Рауль почти кричал. В нем перемешались боль, гнев, отчаяние и презрение — к самому себе, к жизни, которая так жестоко обошлась с ним. Постепенно он успокоился, вернее, сник и заговорил тише:
— Она кричала, что сделает аборт. Я не мог стать причиной гибели ее ребенка. Этого я бы не смог вынести. Я не понимаю, как можно убивать детей…
Наступила тишина. Он поднял глаза и увидел изменившееся лицо Саманты. На нем были написаны сострадание и жалость, но теперь это почему-то не задевало его фамильной гордости. Впервые за много лет он в них нуждался. Она тихо коснулась его волос рукой.
— Ты должен был рассказать мне об этом…
— Нет, иначе я никогда бы не сделал того, что от меня требовали. Стоило бы мне увидеть тебя, как вся моя решимость… Короче, я понял, что для спасения Мерседес, ее будущего ребенка и чести семьи я должен вычеркнуть тебя из жизни. Хорошо, что ты ненавидела меня, так я считал. Я надеялся, что смогу полюбить мою жену и ее дитя.
— И у тебя получилось?
— Нет, хотя, видит бог, я старался. Я и Лусию очень любил, и Мерседес пытался полюбить, но она всегда была далека от меня.

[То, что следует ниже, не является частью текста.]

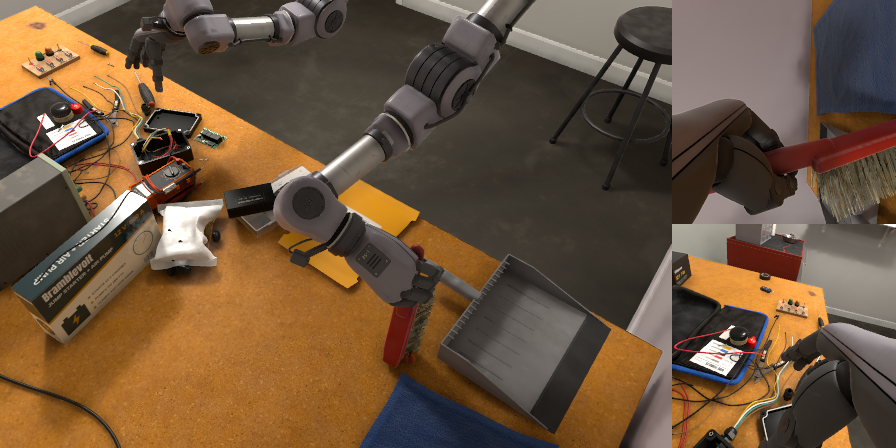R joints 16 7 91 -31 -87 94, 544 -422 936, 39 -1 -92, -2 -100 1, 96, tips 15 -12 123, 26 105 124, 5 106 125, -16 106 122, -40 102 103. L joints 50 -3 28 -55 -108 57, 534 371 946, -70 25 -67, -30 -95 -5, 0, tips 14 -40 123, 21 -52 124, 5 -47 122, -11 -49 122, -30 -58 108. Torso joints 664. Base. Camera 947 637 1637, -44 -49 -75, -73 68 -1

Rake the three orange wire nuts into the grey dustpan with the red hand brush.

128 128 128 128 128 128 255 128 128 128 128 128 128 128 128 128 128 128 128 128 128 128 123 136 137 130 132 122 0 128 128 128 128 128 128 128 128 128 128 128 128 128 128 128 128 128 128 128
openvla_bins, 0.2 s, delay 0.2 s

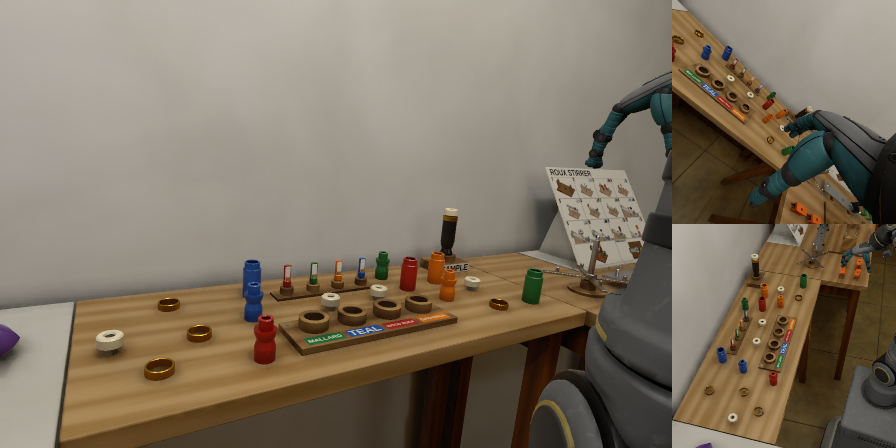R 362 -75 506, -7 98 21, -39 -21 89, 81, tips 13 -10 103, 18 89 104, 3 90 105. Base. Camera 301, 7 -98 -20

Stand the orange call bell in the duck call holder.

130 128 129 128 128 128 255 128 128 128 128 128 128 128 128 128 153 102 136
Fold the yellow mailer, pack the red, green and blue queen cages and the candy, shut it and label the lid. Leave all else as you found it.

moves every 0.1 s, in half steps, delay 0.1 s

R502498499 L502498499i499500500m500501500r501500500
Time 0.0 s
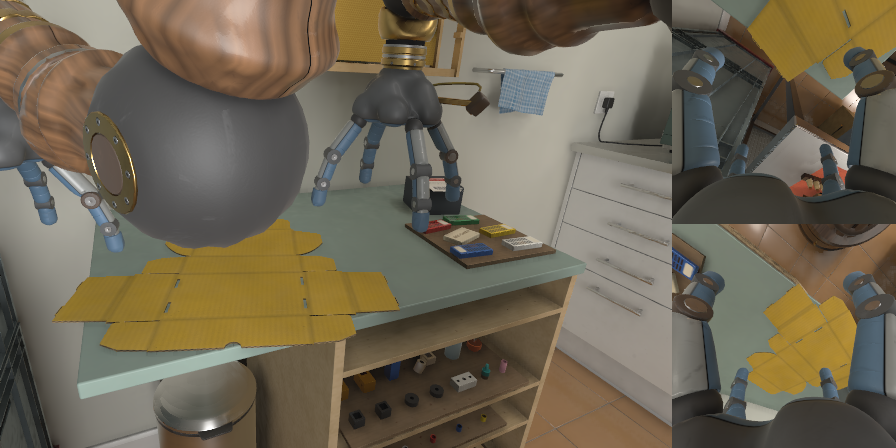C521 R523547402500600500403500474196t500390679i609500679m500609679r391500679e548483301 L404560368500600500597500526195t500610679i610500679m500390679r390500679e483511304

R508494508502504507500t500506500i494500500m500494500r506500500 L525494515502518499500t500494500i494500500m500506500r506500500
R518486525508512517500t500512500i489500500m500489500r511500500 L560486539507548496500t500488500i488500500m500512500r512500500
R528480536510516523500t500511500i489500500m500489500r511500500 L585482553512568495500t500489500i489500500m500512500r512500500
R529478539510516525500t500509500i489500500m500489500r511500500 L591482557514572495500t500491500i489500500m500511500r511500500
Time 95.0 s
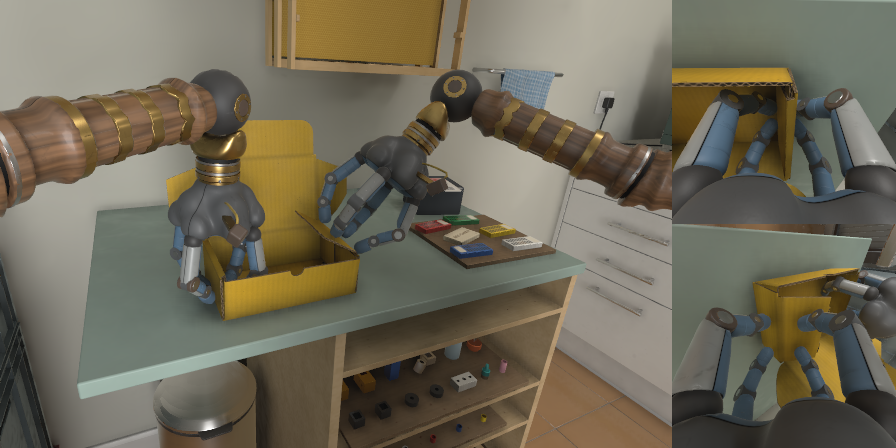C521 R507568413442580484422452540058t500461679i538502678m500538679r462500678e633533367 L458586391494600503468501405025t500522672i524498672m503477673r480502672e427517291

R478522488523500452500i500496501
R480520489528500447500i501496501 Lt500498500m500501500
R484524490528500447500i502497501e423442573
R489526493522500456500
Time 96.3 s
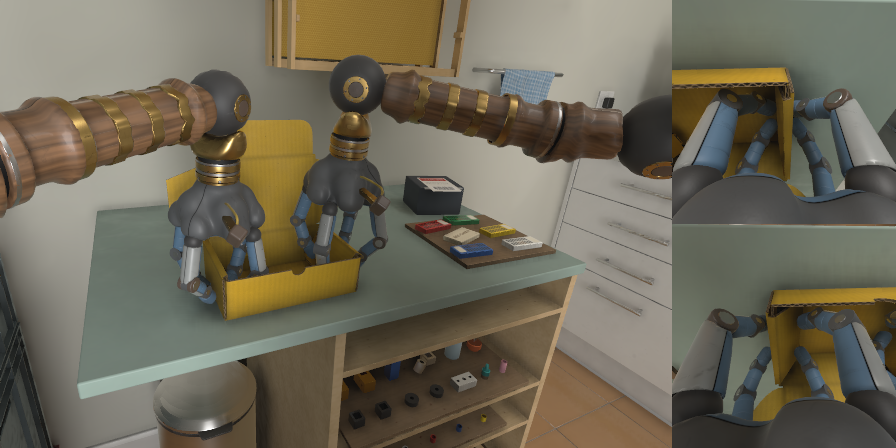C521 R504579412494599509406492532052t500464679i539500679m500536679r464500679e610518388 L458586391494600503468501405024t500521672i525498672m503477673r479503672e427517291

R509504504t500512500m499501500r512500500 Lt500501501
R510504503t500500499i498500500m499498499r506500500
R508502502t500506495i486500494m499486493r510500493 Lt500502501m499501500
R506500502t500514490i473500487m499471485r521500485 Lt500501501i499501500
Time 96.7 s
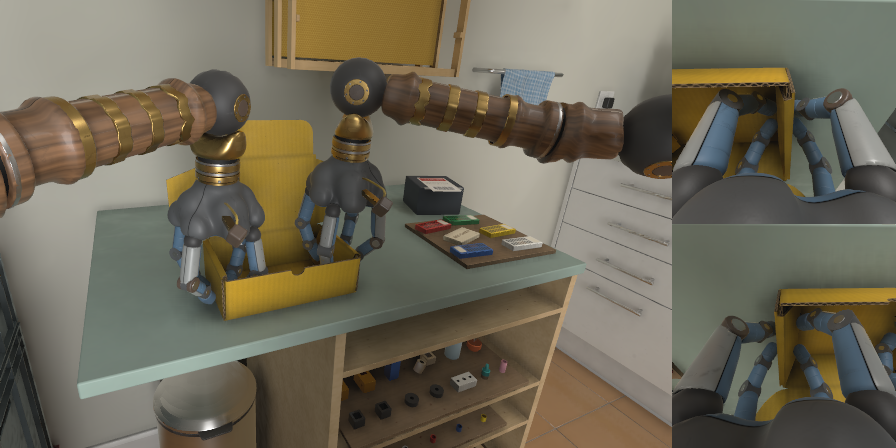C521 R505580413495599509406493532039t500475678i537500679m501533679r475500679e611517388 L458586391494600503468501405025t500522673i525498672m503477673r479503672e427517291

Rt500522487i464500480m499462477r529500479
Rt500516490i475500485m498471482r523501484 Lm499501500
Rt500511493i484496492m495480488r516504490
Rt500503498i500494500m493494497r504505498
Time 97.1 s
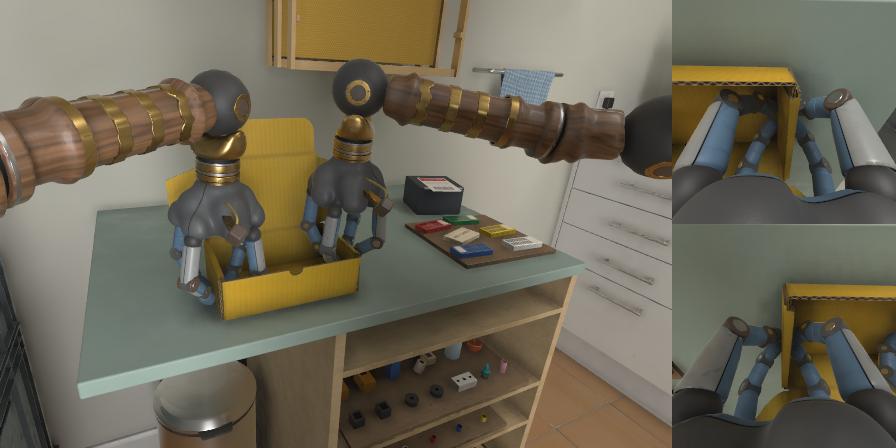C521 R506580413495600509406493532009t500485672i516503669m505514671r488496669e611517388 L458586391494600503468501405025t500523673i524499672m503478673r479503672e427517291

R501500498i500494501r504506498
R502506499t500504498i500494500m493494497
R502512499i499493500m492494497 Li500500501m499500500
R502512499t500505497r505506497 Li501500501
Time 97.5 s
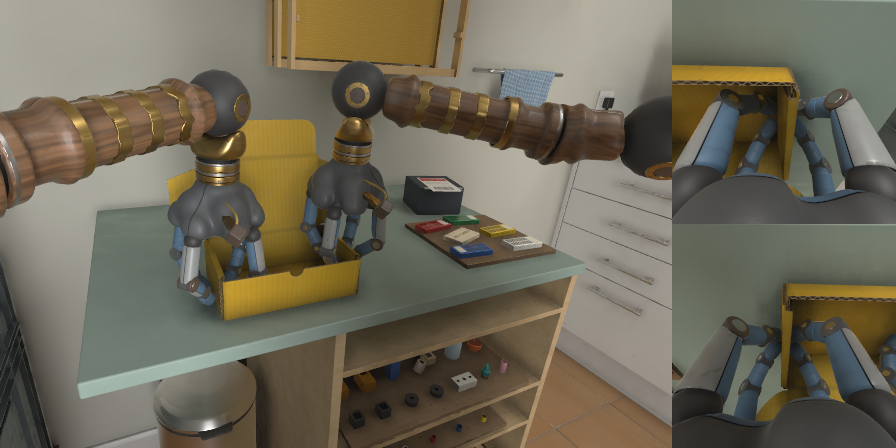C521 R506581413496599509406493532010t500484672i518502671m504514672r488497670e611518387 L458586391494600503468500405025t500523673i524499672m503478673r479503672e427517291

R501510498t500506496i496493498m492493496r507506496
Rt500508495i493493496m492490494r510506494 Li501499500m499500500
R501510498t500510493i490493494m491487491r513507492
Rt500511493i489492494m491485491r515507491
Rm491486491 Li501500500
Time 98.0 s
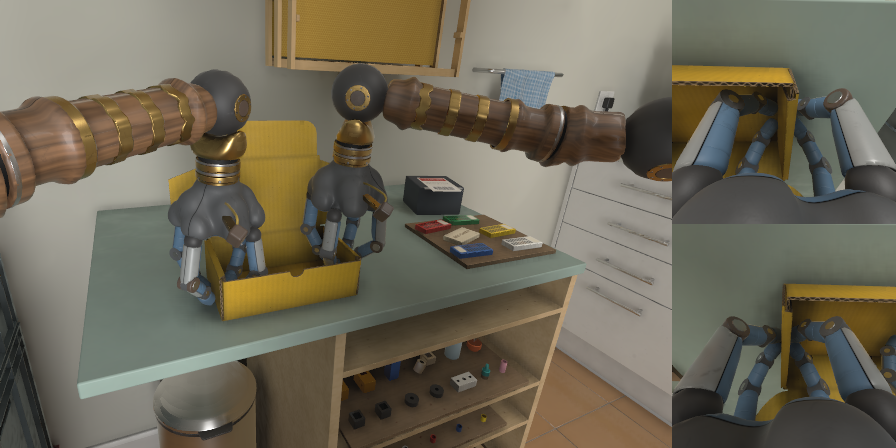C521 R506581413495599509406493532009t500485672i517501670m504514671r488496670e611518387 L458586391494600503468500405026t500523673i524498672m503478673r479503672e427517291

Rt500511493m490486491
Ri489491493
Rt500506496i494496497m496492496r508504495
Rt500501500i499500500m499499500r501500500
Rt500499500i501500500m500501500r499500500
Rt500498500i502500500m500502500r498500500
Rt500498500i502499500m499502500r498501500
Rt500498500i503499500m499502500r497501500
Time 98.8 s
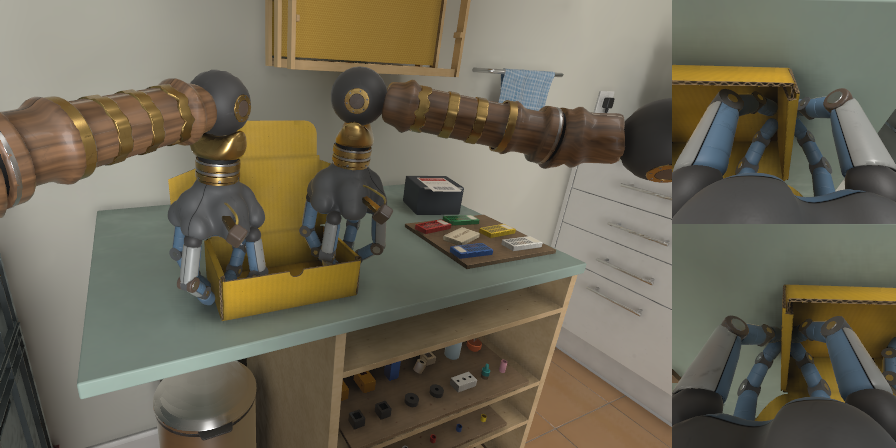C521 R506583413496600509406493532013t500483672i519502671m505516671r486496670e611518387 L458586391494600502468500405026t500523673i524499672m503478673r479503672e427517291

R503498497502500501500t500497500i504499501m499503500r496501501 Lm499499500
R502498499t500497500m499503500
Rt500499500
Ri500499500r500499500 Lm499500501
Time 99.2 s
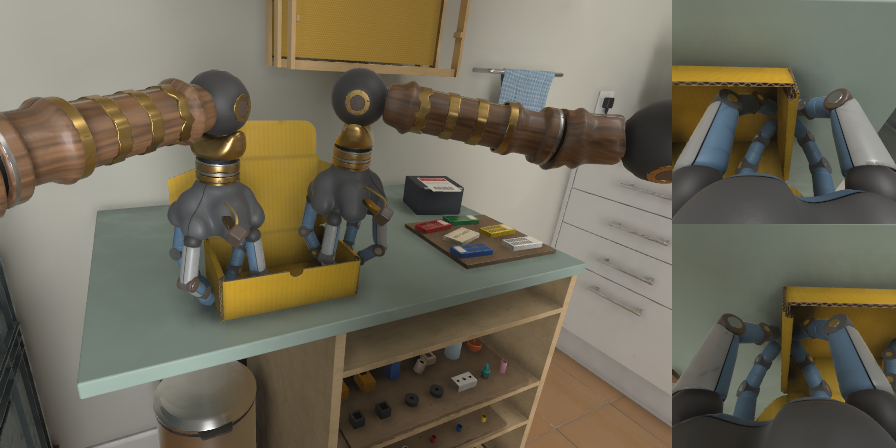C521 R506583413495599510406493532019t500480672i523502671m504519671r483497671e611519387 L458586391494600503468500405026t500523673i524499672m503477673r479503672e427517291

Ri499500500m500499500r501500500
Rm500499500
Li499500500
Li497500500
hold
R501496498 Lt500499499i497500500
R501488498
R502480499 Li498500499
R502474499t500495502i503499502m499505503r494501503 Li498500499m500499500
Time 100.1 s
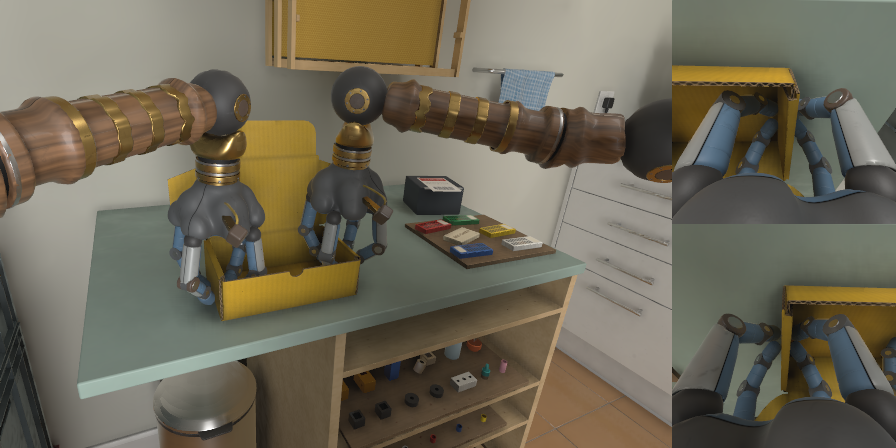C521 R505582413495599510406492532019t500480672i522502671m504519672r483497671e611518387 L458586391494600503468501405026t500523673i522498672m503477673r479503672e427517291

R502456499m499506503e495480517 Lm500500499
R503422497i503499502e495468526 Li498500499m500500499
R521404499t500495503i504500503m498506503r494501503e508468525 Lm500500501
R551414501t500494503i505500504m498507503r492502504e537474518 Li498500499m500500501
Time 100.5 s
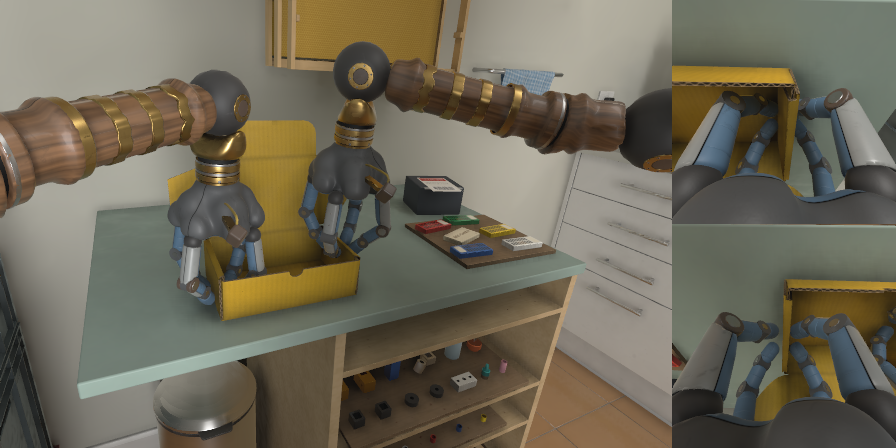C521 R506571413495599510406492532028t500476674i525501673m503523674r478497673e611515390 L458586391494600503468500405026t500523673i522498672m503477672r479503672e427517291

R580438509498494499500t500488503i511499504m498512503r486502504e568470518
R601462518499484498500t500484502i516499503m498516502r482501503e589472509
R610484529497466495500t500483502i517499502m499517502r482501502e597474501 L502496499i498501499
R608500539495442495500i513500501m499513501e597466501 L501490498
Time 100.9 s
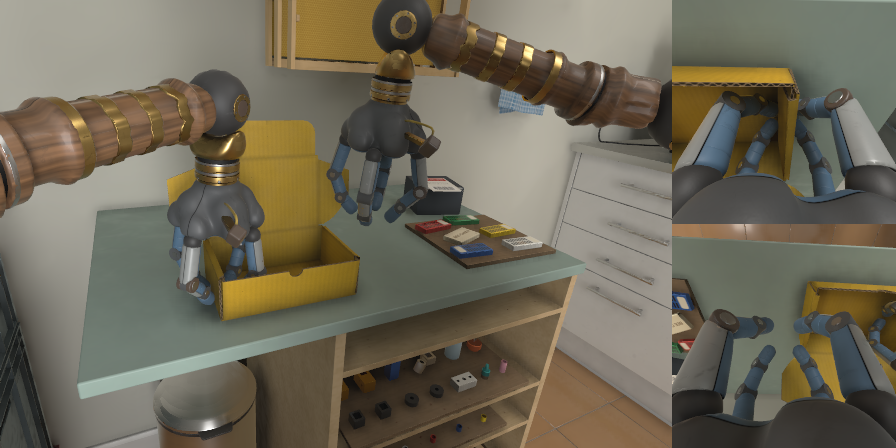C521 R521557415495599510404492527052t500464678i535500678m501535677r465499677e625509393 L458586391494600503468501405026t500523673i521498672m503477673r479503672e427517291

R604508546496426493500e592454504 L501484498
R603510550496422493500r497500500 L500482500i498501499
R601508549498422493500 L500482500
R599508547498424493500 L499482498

Его глаза потемнели, когда он вспомнил бесконечные капризы и истерики Мерседес по любому поводу. Раньше он и не предполагал, что такие люди существуют.
— Рауль, я…
— Я глава семьи. Я должен был…
— Но ведь ты не смог справиться с этим, не так ли?
— Не смог. До появления Кончиты я был просто мальчиком на побегушках. Я пытался что-то говорить, как-то влиять на Лусию, но Мерседес… Господи, я даже не знал, каким адом это может обернуться. Мне надо было оставить их в самом начале и не играть в отца семейства, которого они все равно в грош не ставили.
— Чего хочет Мерседес, Рауль?
— Денег.
— Нет, Рауль, любви. Все в этом мире хотят только любви.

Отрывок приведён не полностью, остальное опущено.